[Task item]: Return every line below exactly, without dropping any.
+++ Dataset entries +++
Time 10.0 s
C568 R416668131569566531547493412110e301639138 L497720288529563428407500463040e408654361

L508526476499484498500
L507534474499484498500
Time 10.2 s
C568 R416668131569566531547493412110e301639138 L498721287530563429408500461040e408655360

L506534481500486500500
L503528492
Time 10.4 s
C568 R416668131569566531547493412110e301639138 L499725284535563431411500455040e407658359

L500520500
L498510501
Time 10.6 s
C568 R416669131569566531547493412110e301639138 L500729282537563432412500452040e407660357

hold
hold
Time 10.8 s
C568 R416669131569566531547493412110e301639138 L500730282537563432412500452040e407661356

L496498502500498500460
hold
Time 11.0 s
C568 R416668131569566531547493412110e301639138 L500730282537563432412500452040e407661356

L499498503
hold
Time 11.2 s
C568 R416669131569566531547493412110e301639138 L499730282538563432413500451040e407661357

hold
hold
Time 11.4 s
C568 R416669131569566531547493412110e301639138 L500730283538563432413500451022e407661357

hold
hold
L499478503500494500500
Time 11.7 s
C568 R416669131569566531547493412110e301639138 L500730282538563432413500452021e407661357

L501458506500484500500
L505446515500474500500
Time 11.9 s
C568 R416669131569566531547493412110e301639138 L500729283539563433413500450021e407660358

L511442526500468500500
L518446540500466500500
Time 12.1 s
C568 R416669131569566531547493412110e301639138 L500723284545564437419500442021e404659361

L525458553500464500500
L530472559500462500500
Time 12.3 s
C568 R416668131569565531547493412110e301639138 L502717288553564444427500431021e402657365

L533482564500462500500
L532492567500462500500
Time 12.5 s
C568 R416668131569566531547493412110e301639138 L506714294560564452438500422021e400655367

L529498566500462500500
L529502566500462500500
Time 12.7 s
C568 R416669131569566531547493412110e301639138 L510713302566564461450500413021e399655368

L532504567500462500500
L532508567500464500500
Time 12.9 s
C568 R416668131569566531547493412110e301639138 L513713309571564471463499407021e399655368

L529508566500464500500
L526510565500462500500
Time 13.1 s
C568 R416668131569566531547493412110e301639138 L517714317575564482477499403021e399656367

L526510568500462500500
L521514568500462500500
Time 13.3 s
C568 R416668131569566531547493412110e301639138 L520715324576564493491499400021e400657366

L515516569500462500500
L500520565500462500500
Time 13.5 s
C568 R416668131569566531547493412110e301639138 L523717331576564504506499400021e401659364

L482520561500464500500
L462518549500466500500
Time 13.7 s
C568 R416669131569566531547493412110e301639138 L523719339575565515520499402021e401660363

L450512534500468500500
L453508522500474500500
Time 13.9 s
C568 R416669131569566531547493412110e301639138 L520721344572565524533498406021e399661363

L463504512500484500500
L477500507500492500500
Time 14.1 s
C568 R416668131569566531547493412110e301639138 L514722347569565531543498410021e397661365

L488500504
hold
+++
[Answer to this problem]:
Time 10.0 s
C568 R416668131569566531547493412110e301639138 L497720288529563428407500463040e408654361

L508526476499484498500
L507534474499484498500
Time 10.2 s
C568 R416668131569566531547493412110e301639138 L498721287530563429408500461040e408655360

L506534481500486500500
L503528492
Time 10.4 s
C568 R416668131569566531547493412110e301639138 L499725284535563431411500455040e407658359

L500520500
L498510501
Time 10.6 s
C568 R416669131569566531547493412110e301639138 L500729282537563432412500452040e407660357

hold
hold
Time 10.8 s
C568 R416669131569566531547493412110e301639138 L500730282537563432412500452040e407661356

L496498502500498500460
hold
Time 11.0 s
C568 R416668131569566531547493412110e301639138 L500730282537563432412500452040e407661356

L499498503
hold
Time 11.2 s
C568 R416669131569566531547493412110e301639138 L499730282538563432413500451040e407661357

hold
hold
Time 11.4 s
C568 R416669131569566531547493412110e301639138 L500730283538563432413500451022e407661357

hold
hold
L499478503500494500500
Time 11.7 s
C568 R416669131569566531547493412110e301639138 L500730282538563432413500452021e407661357

L501458506500484500500
L505446515500474500500
Time 11.9 s
C568 R416669131569566531547493412110e301639138 L500729283539563433413500450021e407660358

L511442526500468500500
L518446540500466500500
Time 12.1 s
C568 R416669131569566531547493412110e301639138 L500723284545564437419500442021e404659361

L525458553500464500500
L530472559500462500500
Time 12.3 s
C568 R416668131569565531547493412110e301639138 L502717288553564444427500431021e402657365

L533482564500462500500
L532492567500462500500
Time 12.5 s
C568 R416668131569566531547493412110e301639138 L506714294560564452438500422021e400655367

L529498566500462500500
L529502566500462500500
Time 12.7 s
C568 R416669131569566531547493412110e301639138 L510713302566564461450500413021e399655368

L532504567500462500500
L532508567500464500500
Time 12.9 s
C568 R416668131569566531547493412110e301639138 L513713309571564471463499407021e399655368

L529508566500464500500
L526510565500462500500
Time 13.1 s
C568 R416668131569566531547493412110e301639138 L517714317575564482477499403021e399656367

L526510568500462500500
L521514568500462500500
Time 13.3 s
C568 R416668131569566531547493412110e301639138 L520715324576564493491499400021e400657366

L515516569500462500500
L500520565500462500500
Time 13.5 s
C568 R416668131569566531547493412110e301639138 L523717331576564504506499400021e401659364

L482520561500464500500
L462518549500466500500
Time 13.7 s
C568 R416669131569566531547493412110e301639138 L523719339575565515520499402021e401660363

L450512534500468500500
L453508522500474500500
Time 13.9 s
C568 R416669131569566531547493412110e301639138 L520721344572565524533498406021e399661363

L463504512500484500500
L477500507500492500500
Time 14.1 s
C568 R416668131569566531547493412110e301639138 L514722347569565531543498410021e397661365

L488500504
hold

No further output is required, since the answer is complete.